図4の(a)の各グラフは、フィルタの中心からの位置と温度の関係を示している。グラフA1は、第1比較例に係る従来のフィルタのグラフであり、グラフA2は第2比較例に係る従来のフィルタのグラフであり、グラフA3は本実施形態に係るフィルタ50のグラフである。第1比較例(グラフA1)は、外縁部に両端が目封じされたセルを含まず、全てのセルが交互に目封じされたフィルタであり、第2比較例(グラフA2)は、外縁部に両端が目封じされたセルを含むものの、当該目封じされたセルに断熱材が充填されていないフィルタの場合を示している。
【0031】
グラフA1,A2に示されるように、外縁部に両端が目封じされたセルが設けられていない第1比較例に比べて、外縁部に両端が目封じされたセルが設けられた第2比較例によれば、外縁部の温度低下がやや抑制される。これに対して、グラフA3に示されるように、外縁部の両端が目封じされたセル(外縁セル56)に断熱材60が充填されたフィルタ50によれば、外縁部52Bでの温度低下がさらに抑制される。
【0032】
図4の(b)の各グラフは、一定時間使用した後の、フィルタの中心からの位置と煤の堆積量との関係を示すグラフである。

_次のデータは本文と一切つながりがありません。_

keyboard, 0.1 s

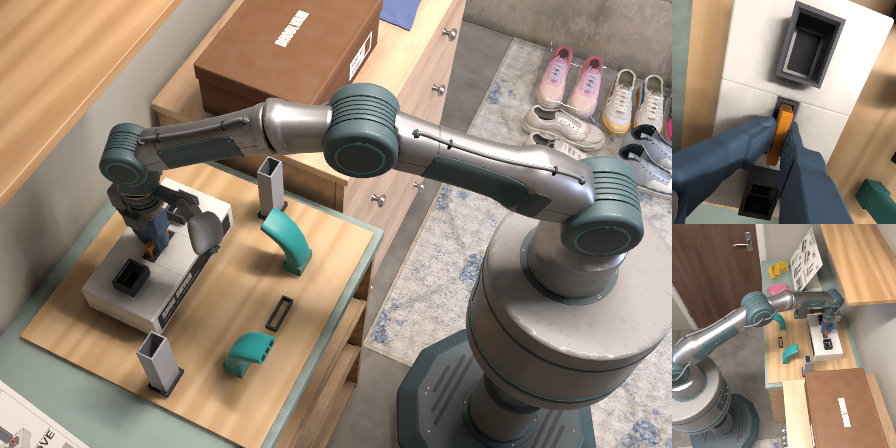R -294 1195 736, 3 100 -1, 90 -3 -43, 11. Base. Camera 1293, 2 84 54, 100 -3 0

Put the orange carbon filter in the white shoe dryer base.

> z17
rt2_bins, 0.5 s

グラフB1は、第1比較例に係る従来のフィルタのグラフであり、グラフB2は第2比較例に係る従来のフィルタのグラフであり、グラフB3は本実施形態に係るフィルタ50のグラフである。
【0033】
グラフB1に示されるように、第1比較例に係るフィルタでは、相対的に低温となる外縁部に向かうにつれて、煤の堆積量が増加する。また、グラフB2に示されるように、第2比較例に係るフィルタによれば、第1比較例と比較して、外縁部の煤の堆積量が低減されているものの、或る程度の煤が堆積する。これに対して、グラフB3に示されるように、本実施形態に係るフィルタ50によれば、外縁部の煤の堆積量がさらに低減される。
【0034】
以上説明したように、フィルタ50では、排気ガスが流通する複数のセル54のうち、外縁部52Bに位置する外縁セル56の両端が目封じされている。そして、当該目封じされた外縁セル56には、断熱材60が充填されている。よって、中心部52Aの中心セル55と外縁部52Bの外縁セル56との間でのガスの入れ替わりが抑制され、断熱効果が向上される。よって、外縁部52Bに単に空気層を形成する場合と比較して、温度分布がより低減される。この結果、フィルタ50の中心部52Aをより均一に暖めて煤の再生効率が向上されると共に、フィルタ50の外縁部52Bにわずかに混入する煤も燃焼除去することが可能となる。また、同様の理由から、外縁部52Bに位置する外縁セル56内に煤が溜まりにくい。よって、過昇温に伴うフィルタ50の破損が抑制される。
【0035】
また、フィルタ50では、断熱材60が、第1触媒層55pにおける煤の燃焼温度よりも低温で煤を燃焼させる第2触媒層63を含んでいる。このため、外縁部52Bの外縁セル56にわずかに混入する煤を、例えば強制再生の際に、過昇温を避けつつ燃焼除去することが可能となる。
【0036】
さらに、フィルタ50では、断熱材60が、第2触媒層63がコートされた複数の中空ビーズ62を含んでいる。このため、外縁部52Bの外縁セル56に、中心部52Aの中心セル55と入れ替わりが生じない空気層(中空ビーズ62の内部の空間62sの空気)を確保することが可能となり、断熱効果がより向上される。また、第2触媒層63の表面積の増大により触媒性能が向上される。この結果、外縁部52Bの外縁セル56に混入する煤を効率よく燃焼除去することができる。なお、中空ビーズ62の粒径を隔壁部53の細孔径よりも大きくすることにより、外縁セル56からの断熱材60の漏れを防ぐことが可能となる。
【0037】
以上の実施形態は、本開示の一側面を説明したものである。したがって、本開示は、上述したフィルタ50を任意に変形したものとされ得る。例えば、中心セル55の内面55sに加えて、外縁セル56の内面にも第1触媒層55pを形成してもよい。或いは、外縁セル56の内面に対して第2触媒層63を形成してもよい。このように、第1触媒層55pは、複数のセル54のうちの少なくとも一部(中心セル55)の内面に形成されていればよい。
【0038】
また、断熱材60は、中空ビーズ62に第2触媒層63をコートしたものに限定されず、任意である。例えば、断熱材60では、中空ビーズ62に代えて中実のビーズが使用されてもよいし、粒子状(ビーズ)でなくてもよい。さらには、断熱材60は、ビーズを使用するものに限定されず、空気層のみの状態よりも断熱効果が高ければよい。
【0039】
さらに、外壁部51、隔壁部53、第1触媒層55p、及び、第2触媒層63といった各部の材料は、上記の例に限定されず任意に選択され得る。
【符号の説明】
【0040】
50…フィルタ、51…外壁部、52…内部空間、52A…中心部、52B…外縁部、53…隔壁部、54…セル、54p…一端、54r…他端、55…中心セル、55s…内面、55p…第1触媒層、56…外縁セル、57…目封じ部材、57A…第1部材、57B…第2部材、60…断熱材、62…中空ビーズ、63…第2触媒層。